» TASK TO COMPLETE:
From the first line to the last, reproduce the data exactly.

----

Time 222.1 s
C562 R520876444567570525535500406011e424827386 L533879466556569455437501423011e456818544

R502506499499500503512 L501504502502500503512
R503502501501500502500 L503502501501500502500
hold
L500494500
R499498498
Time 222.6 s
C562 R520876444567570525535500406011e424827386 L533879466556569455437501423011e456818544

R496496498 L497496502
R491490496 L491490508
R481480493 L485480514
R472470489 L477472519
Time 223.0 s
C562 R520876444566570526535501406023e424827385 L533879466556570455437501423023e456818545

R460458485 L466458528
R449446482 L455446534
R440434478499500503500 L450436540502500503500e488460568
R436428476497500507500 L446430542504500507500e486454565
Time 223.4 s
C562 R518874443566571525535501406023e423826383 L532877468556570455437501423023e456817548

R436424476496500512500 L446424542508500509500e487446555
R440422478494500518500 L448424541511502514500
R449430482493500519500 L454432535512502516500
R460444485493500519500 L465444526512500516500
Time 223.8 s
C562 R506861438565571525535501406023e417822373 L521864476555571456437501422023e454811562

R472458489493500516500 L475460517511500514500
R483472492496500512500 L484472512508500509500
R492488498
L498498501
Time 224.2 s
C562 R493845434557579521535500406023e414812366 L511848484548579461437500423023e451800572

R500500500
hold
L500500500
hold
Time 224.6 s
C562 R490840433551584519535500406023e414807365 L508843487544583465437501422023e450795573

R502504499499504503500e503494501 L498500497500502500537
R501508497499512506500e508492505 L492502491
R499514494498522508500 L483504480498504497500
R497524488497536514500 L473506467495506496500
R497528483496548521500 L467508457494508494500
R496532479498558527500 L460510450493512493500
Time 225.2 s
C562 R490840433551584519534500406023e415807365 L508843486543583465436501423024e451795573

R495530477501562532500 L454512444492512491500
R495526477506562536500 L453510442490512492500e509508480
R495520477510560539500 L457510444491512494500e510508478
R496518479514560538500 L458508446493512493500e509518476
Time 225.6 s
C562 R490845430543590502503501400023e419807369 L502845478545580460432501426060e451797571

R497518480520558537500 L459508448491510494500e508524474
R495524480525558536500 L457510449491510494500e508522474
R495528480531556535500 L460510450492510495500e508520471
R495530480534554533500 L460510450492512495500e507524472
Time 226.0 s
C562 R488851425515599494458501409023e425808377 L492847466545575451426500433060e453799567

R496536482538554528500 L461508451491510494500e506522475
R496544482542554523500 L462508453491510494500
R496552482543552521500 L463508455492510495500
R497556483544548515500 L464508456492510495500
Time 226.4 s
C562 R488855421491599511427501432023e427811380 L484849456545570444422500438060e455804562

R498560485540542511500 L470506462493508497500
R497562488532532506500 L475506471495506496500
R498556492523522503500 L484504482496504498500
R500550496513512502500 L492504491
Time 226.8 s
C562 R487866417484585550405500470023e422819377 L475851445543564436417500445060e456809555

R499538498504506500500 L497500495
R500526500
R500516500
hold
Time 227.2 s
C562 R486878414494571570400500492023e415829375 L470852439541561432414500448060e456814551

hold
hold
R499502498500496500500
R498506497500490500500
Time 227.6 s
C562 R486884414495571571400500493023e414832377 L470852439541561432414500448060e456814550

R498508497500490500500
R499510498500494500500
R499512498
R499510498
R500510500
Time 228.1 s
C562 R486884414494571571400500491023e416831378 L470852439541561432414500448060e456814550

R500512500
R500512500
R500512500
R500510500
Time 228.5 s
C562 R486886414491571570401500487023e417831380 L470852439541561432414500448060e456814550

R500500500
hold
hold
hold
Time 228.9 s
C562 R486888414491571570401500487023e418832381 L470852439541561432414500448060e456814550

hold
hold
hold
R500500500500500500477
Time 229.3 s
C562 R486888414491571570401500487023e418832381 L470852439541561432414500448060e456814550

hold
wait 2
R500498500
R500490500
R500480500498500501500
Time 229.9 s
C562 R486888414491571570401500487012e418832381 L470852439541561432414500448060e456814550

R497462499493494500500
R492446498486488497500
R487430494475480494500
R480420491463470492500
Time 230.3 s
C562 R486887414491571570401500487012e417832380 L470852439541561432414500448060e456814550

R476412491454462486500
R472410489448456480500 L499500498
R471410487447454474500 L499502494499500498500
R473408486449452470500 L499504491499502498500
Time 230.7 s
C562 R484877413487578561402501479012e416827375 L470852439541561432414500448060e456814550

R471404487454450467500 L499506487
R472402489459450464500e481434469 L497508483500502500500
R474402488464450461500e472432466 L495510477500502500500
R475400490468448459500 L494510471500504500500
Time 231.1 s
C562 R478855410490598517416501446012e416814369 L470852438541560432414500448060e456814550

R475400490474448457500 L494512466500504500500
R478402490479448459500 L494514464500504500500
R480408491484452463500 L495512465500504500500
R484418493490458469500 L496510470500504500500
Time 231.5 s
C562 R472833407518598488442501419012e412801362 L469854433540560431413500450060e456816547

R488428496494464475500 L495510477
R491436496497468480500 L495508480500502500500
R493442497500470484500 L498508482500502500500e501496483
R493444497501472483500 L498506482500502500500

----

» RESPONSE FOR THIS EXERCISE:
Time 222.1 s
C562 R520876444567570525535500406011e424827386 L533879466556569455437501423011e456818544

R502506499499500503512 L501504502502500503512
R503502501501500502500 L503502501501500502500
hold
L500494500
R499498498
Time 222.6 s
C562 R520876444567570525535500406011e424827386 L533879466556569455437501423011e456818544

R496496498 L497496502
R491490496 L491490508
R481480493 L485480514
R472470489 L477472519
Time 223.0 s
C562 R520876444566570526535501406023e424827385 L533879466556570455437501423023e456818545

R460458485 L466458528
R449446482 L455446534
R440434478499500503500 L450436540502500503500e488460568
R436428476497500507500 L446430542504500507500e486454565
Time 223.4 s
C562 R518874443566571525535501406023e423826383 L532877468556570455437501423023e456817548

R436424476496500512500 L446424542508500509500e487446555
R440422478494500518500 L448424541511502514500
R449430482493500519500 L454432535512502516500
R460444485493500519500 L465444526512500516500
Time 223.8 s
C562 R506861438565571525535501406023e417822373 L521864476555571456437501422023e454811562

R472458489493500516500 L475460517511500514500
R483472492496500512500 L484472512508500509500
R492488498
L498498501
Time 224.2 s
C562 R493845434557579521535500406023e414812366 L511848484548579461437500423023e451800572

R500500500
hold
L500500500
hold
Time 224.6 s
C562 R490840433551584519535500406023e414807365 L508843487544583465437501422023e450795573

R502504499499504503500e503494501 L498500497500502500537
R501508497499512506500e508492505 L492502491
R499514494498522508500 L483504480498504497500
R497524488497536514500 L473506467495506496500
R497528483496548521500 L467508457494508494500
R496532479498558527500 L460510450493512493500
Time 225.2 s
C562 R490840433551584519534500406023e415807365 L508843486543583465436501423024e451795573

R495530477501562532500 L454512444492512491500
R495526477506562536500 L453510442490512492500e509508480
R495520477510560539500 L457510444491512494500e510508478
R496518479514560538500 L458508446493512493500e509518476
Time 225.6 s
C562 R490845430543590502503501400023e419807369 L502845478545580460432501426060e451797571

R497518480520558537500 L459508448491510494500e508524474
R495524480525558536500 L457510449491510494500e508522474
R495528480531556535500 L460510450492510495500e508520471
R495530480534554533500 L460510450492512495500e507524472
Time 226.0 s
C562 R488851425515599494458501409023e425808377 L492847466545575451426500433060e453799567

R496536482538554528500 L461508451491510494500e506522475
R496544482542554523500 L462508453491510494500
R496552482543552521500 L463508455492510495500
R497556483544548515500 L464508456492510495500
Time 226.4 s
C562 R488855421491599511427501432023e427811380 L484849456545570444422500438060e455804562

R498560485540542511500 L470506462493508497500
R497562488532532506500 L475506471495506496500
R498556492523522503500 L484504482496504498500
R500550496513512502500 L492504491
Time 226.8 s
C562 R487866417484585550405500470023e422819377 L475851445543564436417500445060e456809555

R499538498504506500500 L497500495
R500526500
R500516500
hold
Time 227.2 s
C562 R486878414494571570400500492023e415829375 L470852439541561432414500448060e456814551

hold
hold
R499502498500496500500
R498506497500490500500
Time 227.6 s
C562 R486884414495571571400500493023e414832377 L470852439541561432414500448060e456814550

R498508497500490500500
R499510498500494500500
R499512498
R499510498
R500510500
Time 228.1 s
C562 R486884414494571571400500491023e416831378 L470852439541561432414500448060e456814550

R500512500
R500512500
R500512500
R500510500
Time 228.5 s
C562 R486886414491571570401500487023e417831380 L470852439541561432414500448060e456814550

R500500500
hold
hold
hold
Time 228.9 s
C562 R486888414491571570401500487023e418832381 L470852439541561432414500448060e456814550

hold
hold
hold
R500500500500500500477
Time 229.3 s
C562 R486888414491571570401500487023e418832381 L470852439541561432414500448060e456814550

hold
wait 2
R500498500
R500490500
R500480500498500501500
Time 229.9 s
C562 R486888414491571570401500487012e418832381 L470852439541561432414500448060e456814550

R497462499493494500500
R492446498486488497500
R487430494475480494500
R480420491463470492500
Time 230.3 s
C562 R486887414491571570401500487012e417832380 L470852439541561432414500448060e456814550

R476412491454462486500
R472410489448456480500 L499500498
R471410487447454474500 L499502494499500498500
R473408486449452470500 L499504491499502498500
Time 230.7 s
C562 R484877413487578561402501479012e416827375 L470852439541561432414500448060e456814550

R471404487454450467500 L499506487
R472402489459450464500e481434469 L497508483500502500500
R474402488464450461500e472432466 L495510477500502500500
R475400490468448459500 L494510471500504500500
Time 231.1 s
C562 R478855410490598517416501446012e416814369 L470852438541560432414500448060e456814550

R475400490474448457500 L494512466500504500500
R478402490479448459500 L494514464500504500500
R480408491484452463500 L495512465500504500500
R484418493490458469500 L496510470500504500500
Time 231.5 s
C562 R472833407518598488442501419012e412801362 L469854433540560431413500450060e456816547

R488428496494464475500 L495510477
R491436496497468480500 L495508480500502500500
R493442497500470484500 L498508482500502500500e501496483
R493444497501472483500 L498506482500502500500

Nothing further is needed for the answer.